Now, a\(^{2}\) = b\(^{2}\)(1 - e\(^{2}\))

⇒ a\(^{2}\) = 5\(^{2}\)(1 - (\(\frac{4}{5}\))\(^{2}\))

⇒ a\(^{2}\)  = 25(1 - \(\frac{16}{25}\))

⇒ a\(^{2}\) = 9

Now putting the value of a\(^{2}\) and b\(^{2}\) in (i) we get, \(\frac{x^{2}}{9}\) + \(\frac{y^{2}}{25}\) = 1.

Therefore, the required equation of the ellipse is \(\frac{x^{2}}{9}\) + \(\frac{y^{2}}{25}\) = 1.

 

2. Determine the equation of the ellipse whose directrices along y = ± 9 and foci at (0, ± 4).
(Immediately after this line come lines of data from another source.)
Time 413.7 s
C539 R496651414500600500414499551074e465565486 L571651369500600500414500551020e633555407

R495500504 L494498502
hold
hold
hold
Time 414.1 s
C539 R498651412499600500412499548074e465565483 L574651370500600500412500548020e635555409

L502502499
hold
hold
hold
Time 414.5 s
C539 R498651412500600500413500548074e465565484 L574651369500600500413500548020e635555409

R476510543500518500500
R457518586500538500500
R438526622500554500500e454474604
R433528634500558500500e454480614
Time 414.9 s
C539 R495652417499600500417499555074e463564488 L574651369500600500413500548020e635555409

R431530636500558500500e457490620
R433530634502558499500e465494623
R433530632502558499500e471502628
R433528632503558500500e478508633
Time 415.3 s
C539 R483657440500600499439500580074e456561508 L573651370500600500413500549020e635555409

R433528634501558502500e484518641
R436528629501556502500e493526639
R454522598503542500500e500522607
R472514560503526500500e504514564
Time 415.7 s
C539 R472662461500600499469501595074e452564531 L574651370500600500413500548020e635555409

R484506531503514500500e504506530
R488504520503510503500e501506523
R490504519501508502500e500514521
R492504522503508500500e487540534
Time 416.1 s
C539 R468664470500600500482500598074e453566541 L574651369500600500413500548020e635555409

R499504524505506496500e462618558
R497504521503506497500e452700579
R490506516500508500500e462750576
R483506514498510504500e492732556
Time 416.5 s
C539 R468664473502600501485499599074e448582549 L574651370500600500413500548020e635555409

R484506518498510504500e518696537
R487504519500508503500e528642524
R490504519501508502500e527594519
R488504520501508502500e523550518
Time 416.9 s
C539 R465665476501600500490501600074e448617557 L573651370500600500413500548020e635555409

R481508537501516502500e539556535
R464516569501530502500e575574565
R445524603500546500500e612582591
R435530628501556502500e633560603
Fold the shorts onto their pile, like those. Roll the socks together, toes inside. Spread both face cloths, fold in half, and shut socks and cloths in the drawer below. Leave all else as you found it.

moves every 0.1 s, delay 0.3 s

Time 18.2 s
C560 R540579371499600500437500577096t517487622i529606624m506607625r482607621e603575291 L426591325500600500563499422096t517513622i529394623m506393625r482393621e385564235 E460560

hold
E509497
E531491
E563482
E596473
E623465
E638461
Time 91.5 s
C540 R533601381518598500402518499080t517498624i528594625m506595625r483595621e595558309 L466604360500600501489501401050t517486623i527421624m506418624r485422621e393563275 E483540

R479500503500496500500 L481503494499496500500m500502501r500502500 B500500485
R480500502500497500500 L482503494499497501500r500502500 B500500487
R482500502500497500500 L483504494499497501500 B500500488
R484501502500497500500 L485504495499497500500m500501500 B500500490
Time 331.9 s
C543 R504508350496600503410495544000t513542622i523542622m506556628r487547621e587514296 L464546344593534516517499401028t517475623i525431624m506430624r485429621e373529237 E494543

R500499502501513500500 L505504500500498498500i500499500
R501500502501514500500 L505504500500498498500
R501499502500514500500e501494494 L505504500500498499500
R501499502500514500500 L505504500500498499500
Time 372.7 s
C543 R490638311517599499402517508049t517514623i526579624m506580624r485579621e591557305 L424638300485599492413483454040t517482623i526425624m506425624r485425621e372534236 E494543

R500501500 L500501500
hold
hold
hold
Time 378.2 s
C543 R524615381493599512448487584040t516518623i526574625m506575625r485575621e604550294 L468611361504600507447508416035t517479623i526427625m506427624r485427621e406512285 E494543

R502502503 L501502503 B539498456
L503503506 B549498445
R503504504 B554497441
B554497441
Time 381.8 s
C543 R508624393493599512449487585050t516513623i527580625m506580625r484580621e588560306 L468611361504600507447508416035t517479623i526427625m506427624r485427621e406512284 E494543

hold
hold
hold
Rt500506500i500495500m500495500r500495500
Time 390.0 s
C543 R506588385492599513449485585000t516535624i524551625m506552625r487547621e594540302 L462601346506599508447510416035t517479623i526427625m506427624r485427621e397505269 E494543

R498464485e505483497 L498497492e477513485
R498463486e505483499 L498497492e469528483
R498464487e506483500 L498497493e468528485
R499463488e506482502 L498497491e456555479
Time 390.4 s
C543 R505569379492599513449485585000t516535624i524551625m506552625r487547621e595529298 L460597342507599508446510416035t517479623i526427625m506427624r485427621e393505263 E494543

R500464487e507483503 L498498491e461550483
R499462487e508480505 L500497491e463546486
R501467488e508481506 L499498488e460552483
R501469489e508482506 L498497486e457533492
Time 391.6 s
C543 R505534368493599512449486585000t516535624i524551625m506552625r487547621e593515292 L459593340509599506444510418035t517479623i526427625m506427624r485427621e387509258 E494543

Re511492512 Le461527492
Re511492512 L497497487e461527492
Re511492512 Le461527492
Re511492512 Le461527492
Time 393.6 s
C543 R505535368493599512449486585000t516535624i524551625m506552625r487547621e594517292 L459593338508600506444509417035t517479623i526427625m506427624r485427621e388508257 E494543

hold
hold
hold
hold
Also find the length of its latus rectum. 

Solution:    

Let the equation of the ellipse be \(\frac{x^{2}}{a^{2}}\) + \(\frac{y^{2}}{b^{2}}\) = 1, ……………………………… (i)

The co-ordinate of the foci are (0, ± 4). This means that the major axes of the ellipse is along y axes and the minor axes of the ellipse is along x axes.

We know that the co-ordinates of the foci are (0, ± be) and the equations of directrices are y = ± \(\frac{b}{e}\)

Therefore, \(\frac{b}{e}\) = 9 …………….. (ii)

and be = 4 …………….. (iii)

Now, from (ii) and (iii) we get,

b\(^{2}\) = 36

⇒ b = 6

Now, a\(^{2}\) = b\(^{2}\)(1 – e\(^{2}\))

⇒ a\(^{2}\) = b\(^{2}\) - b\(^{2}\)e\(^{2}\)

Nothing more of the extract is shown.